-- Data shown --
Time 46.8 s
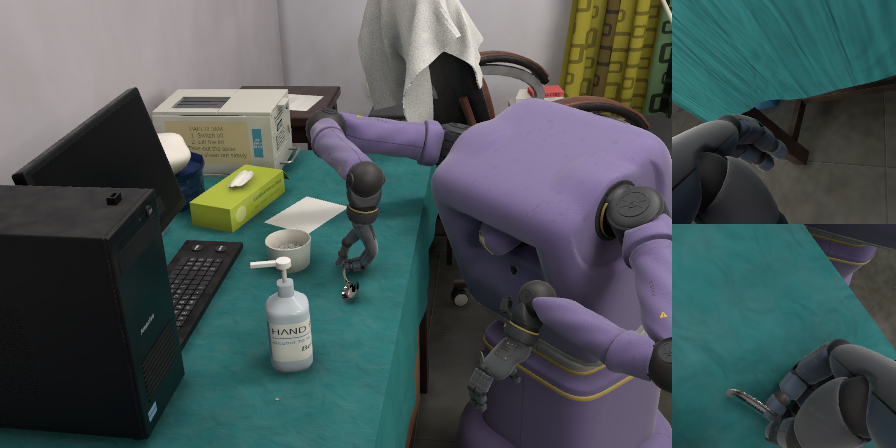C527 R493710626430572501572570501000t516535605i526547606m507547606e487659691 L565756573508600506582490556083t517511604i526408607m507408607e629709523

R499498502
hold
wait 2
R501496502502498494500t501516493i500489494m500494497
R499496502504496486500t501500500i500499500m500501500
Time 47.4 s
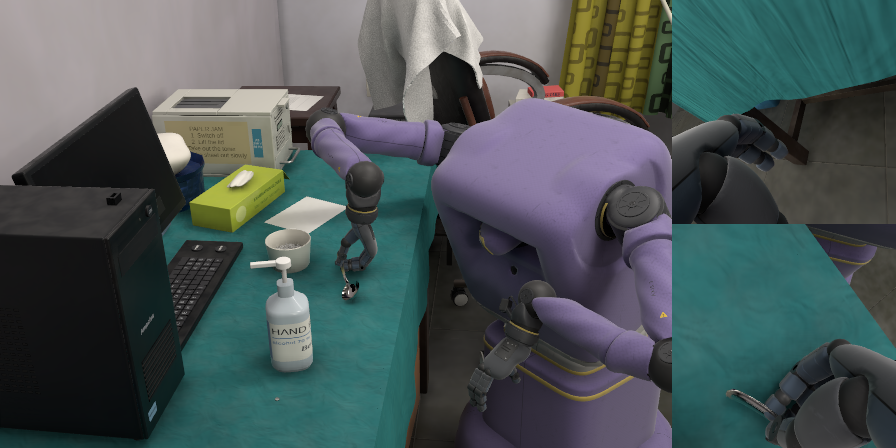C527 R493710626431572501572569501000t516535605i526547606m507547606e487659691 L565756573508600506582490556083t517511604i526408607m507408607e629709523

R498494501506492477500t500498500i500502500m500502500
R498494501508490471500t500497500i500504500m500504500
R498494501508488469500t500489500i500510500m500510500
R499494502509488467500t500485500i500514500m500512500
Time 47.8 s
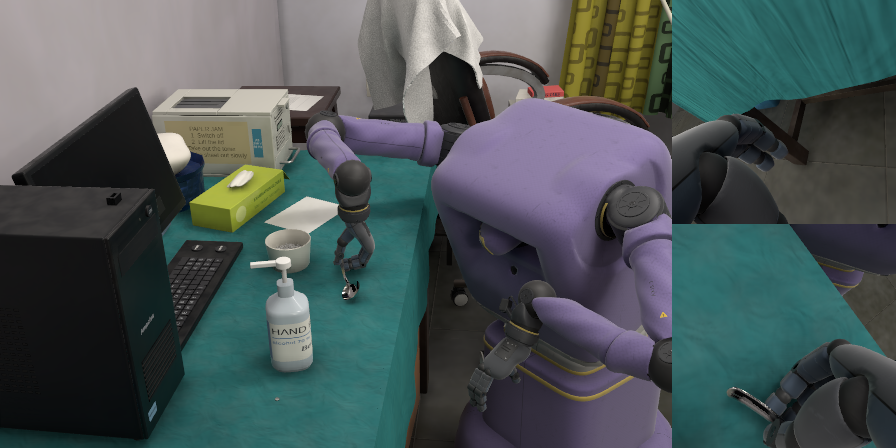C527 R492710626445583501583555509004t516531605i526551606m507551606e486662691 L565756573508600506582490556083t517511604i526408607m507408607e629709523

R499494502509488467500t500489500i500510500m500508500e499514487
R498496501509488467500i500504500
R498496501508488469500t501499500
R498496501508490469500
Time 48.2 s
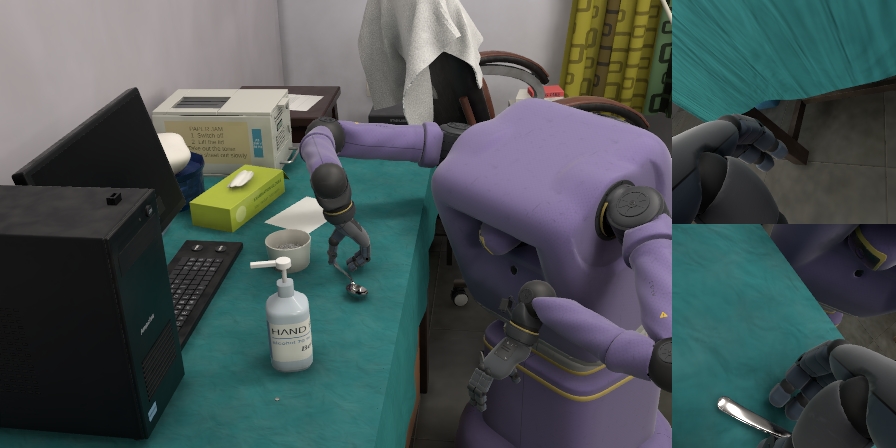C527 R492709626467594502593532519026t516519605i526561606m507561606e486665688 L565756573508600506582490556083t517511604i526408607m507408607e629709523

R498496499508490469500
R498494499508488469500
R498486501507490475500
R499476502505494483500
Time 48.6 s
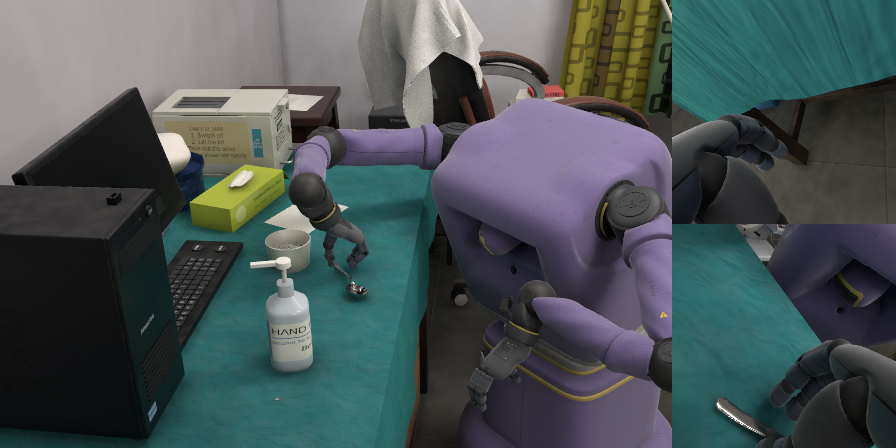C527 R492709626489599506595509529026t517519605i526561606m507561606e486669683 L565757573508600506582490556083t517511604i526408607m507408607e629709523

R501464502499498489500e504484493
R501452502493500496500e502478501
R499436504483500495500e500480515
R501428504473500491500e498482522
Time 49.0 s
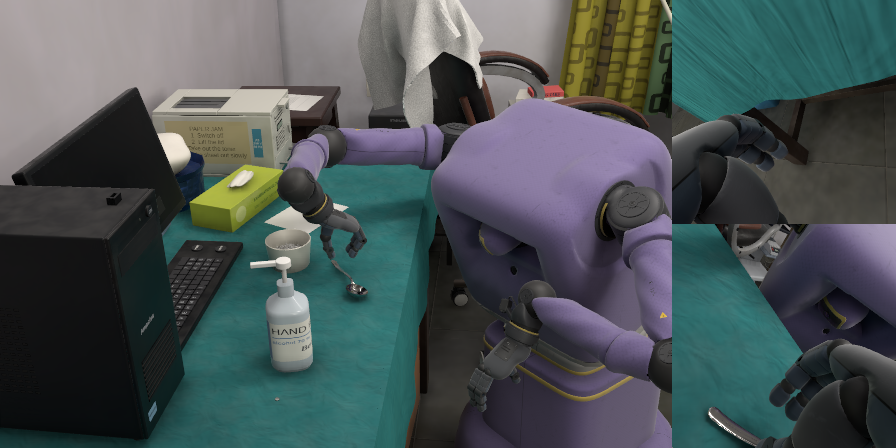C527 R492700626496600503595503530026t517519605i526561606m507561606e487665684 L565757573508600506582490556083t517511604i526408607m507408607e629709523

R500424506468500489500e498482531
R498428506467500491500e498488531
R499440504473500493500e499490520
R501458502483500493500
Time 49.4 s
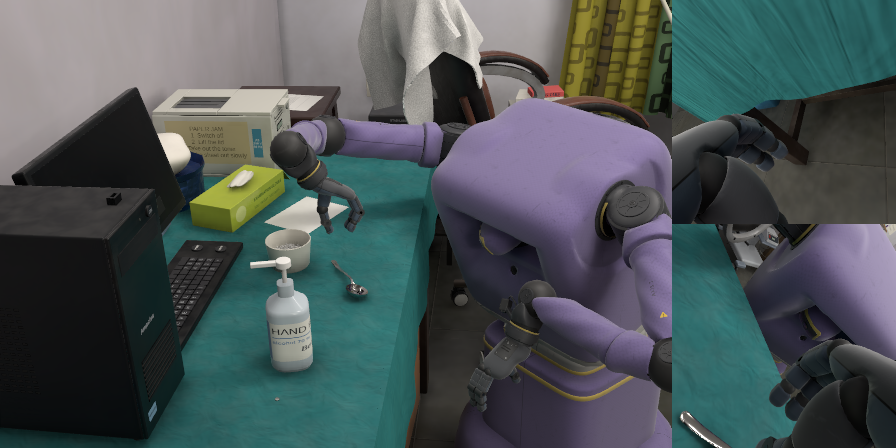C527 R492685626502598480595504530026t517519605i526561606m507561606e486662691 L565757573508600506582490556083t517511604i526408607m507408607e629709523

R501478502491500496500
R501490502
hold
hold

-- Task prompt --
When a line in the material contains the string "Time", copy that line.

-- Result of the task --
Time 46.8 s
Time 47.4 s
Time 47.8 s
Time 48.2 s
Time 48.6 s
Time 49.0 s
Time 49.4 s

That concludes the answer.